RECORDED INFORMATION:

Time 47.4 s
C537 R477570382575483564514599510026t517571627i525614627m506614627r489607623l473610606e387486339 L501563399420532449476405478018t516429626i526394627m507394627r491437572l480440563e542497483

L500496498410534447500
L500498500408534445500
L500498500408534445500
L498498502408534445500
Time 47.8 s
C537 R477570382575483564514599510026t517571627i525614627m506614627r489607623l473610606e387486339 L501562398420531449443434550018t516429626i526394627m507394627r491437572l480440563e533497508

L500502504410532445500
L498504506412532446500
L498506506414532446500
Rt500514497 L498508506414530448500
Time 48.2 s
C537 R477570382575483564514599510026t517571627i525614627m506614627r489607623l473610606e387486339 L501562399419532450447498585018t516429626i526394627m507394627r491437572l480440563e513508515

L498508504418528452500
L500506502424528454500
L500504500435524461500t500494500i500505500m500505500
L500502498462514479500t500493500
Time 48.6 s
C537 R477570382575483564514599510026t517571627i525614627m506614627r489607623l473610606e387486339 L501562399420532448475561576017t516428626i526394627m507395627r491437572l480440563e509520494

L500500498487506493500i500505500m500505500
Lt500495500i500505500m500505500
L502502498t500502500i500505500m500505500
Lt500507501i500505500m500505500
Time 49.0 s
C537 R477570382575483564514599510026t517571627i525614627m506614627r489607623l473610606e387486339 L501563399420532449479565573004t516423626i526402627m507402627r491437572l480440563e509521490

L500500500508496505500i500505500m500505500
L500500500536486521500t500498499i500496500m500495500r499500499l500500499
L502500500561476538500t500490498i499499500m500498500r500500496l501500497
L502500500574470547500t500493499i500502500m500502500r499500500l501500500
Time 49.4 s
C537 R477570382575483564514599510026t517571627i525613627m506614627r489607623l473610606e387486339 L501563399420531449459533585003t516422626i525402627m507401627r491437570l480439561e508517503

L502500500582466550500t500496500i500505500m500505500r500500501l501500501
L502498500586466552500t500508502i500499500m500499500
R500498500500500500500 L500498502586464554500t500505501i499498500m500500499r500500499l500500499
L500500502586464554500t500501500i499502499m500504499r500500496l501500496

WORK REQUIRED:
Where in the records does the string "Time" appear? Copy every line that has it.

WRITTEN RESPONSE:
Time 47.4 s
Time 47.8 s
Time 48.2 s
Time 48.6 s
Time 49.0 s
Time 49.4 s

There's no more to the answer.